Already during the Google I/O 2025, the American company had anticipated its vision with Project Astra, showing how the artificial intelligence could not only “see” what happens on the smartphone screen, but physically interact with it, swiping pages and pressing buttons.
Today, thanks to the in-depth analysis of the beta versions of the Google app, concrete details emerge on how this functionality will take shape on Android devices.
Gemini will be able to control your smartphone, here’s how

Recent discoveries made within the code of the Google application for Android (specifically in the beta version 17.4.66) have brought to light new text strings that outline how what is internally called by the codename “Bonobo” works.
The publicly used terminology, however, seems to lean toward the concept of “screen automation”, i.e., screen automation.
This technology promises to transform Gemini into an operating agent capable of carrying out complex actions on behalf of the user. The descriptions found in the software explicitly indicate the AI’s ability to handle practical tasks such as placing online orders or booking rides on platforms like Uber or Lyft.
It’s no longer about tapping various links to complete the action, but about letting the assistant navigate the app interface, select options and finalize the request.
The responsibility remains with the user
Despite the promise of autonomous assistance, Google seems to take an extremely cautious approach regarding the responsibility for actions performed by AI.
The warning messages integrated into the system emphasize that Gemini can make mistakes and that the user is required to supervise operations closely. One of the text strings clearly states that the user is responsible for what the agent does on their behalf, inviting monitoring of progress and manual intervention if necessary.

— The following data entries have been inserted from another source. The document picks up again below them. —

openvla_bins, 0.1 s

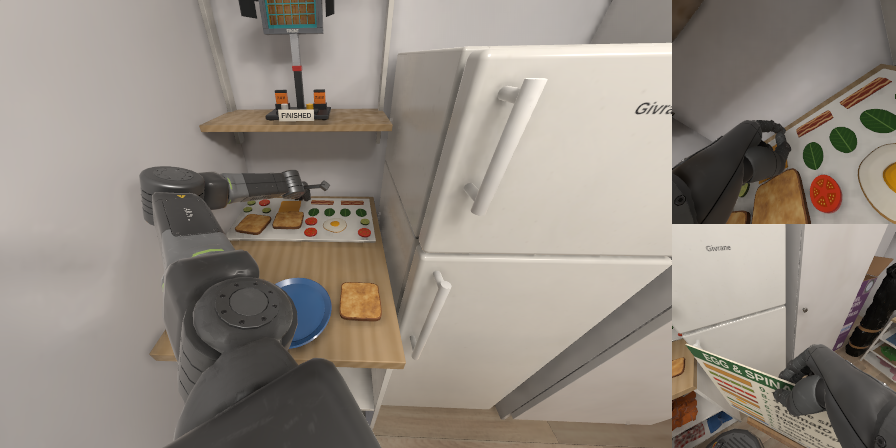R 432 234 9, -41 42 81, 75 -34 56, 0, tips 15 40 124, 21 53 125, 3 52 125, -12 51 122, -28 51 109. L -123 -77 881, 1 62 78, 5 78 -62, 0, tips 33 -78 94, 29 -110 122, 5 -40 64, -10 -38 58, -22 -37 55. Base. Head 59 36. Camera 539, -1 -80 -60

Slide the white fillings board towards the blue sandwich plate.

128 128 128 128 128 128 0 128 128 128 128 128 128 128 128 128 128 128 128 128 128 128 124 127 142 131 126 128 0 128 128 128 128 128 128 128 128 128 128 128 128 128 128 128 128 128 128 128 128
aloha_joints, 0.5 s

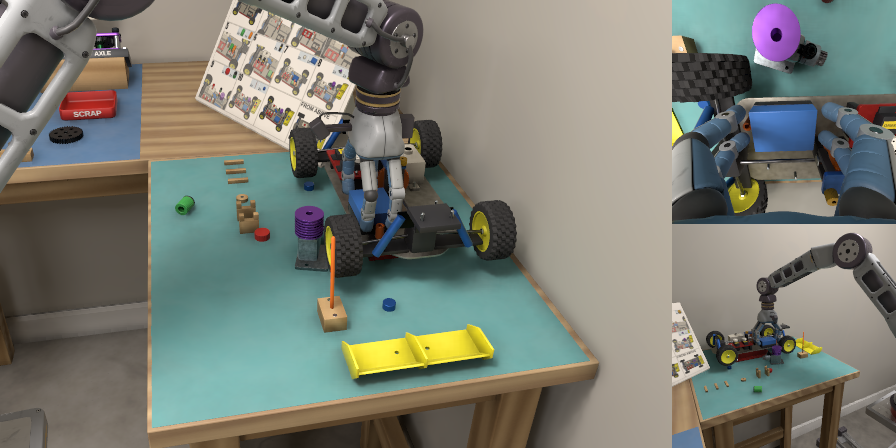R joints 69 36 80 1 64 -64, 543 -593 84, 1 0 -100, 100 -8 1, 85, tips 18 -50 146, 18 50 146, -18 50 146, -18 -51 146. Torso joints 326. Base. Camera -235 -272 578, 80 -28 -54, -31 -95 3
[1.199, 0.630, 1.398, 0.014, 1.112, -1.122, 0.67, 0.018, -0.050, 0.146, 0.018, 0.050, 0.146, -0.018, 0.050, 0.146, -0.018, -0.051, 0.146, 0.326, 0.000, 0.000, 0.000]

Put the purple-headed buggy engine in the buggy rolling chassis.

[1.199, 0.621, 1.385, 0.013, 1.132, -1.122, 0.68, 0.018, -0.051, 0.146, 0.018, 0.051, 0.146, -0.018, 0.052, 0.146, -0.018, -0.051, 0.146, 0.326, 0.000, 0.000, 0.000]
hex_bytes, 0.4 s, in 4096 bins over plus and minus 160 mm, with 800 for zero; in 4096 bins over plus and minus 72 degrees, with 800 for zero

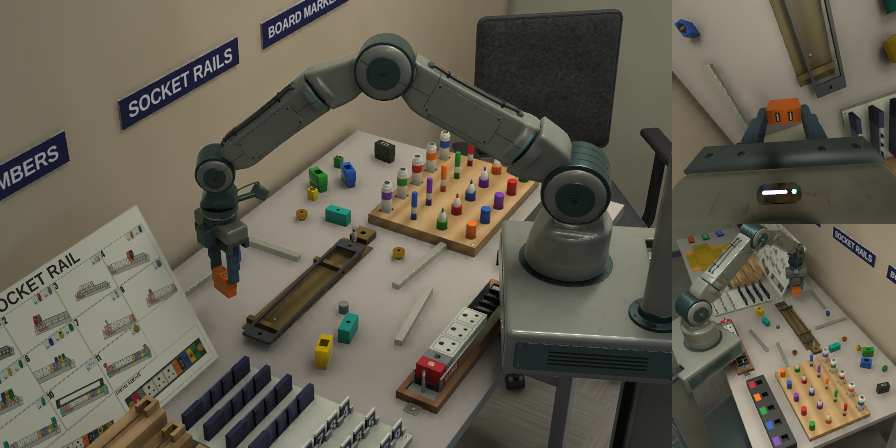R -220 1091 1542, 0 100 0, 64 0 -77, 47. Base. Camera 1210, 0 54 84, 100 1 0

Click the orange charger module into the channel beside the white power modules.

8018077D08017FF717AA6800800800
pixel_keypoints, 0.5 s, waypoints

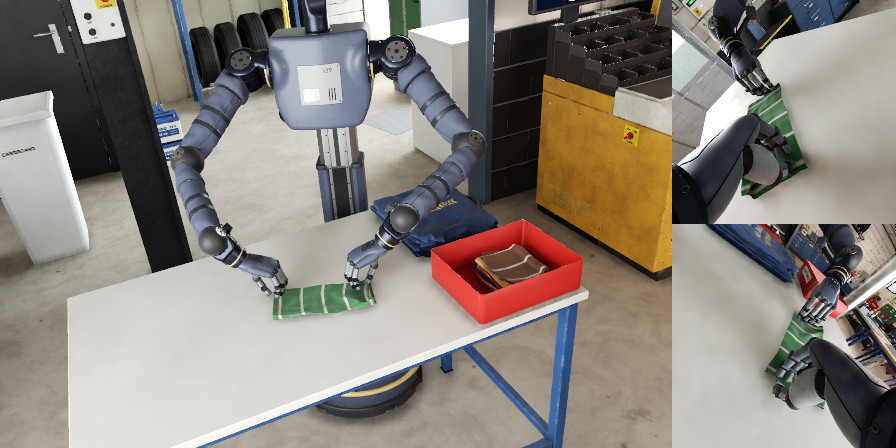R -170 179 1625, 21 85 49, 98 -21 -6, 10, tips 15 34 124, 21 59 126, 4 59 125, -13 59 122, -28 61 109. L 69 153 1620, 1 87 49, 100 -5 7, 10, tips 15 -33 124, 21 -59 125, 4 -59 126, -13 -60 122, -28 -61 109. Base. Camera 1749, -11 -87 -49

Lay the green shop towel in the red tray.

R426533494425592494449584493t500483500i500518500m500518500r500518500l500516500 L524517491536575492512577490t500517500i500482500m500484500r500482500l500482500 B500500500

This aspect introduces a curious contradiction in the user experience: the goal of an autonomous agent should be to free the user from repetitive tasks, reducing human intervention. However, the need for constant supervision could, at least in an initial phase, not significantly reduce the cognitive load required, turning the user from actor into controller.
Privacy and management of sensitive data
Another fundamental chapter concerns privacy and data security during the use of screen automation. The informational notes discovered in the code warn that when Gemini interacts with an application, screenshots of activities could be analyzed by human reviewers to improve the service, if the option to save the activity is active.
Therefore, Google strongly advises against entering login credentials or payment information directly in chats with Gemini or using the automation for tasks involving highly sensitive data.
It remains to be clarified how the system will handle the moment of payment within third-party apps: it is not specified whether the AI will pause to let the user enter credit card details or whether there will be specific security protocols.
Finally, the integration of these features could lead to visible changes in the user interface. References to a section “My Orders” or “Purchases” within the user profile have been identified, suggesting that Google intends to centralize the history of actions performed by the assistant, offering a single hub to monitor transactions carried out via automation.
Although there is not yet an official release date, it is evident that the move from a simple chatbot to a true operating agent is imminent.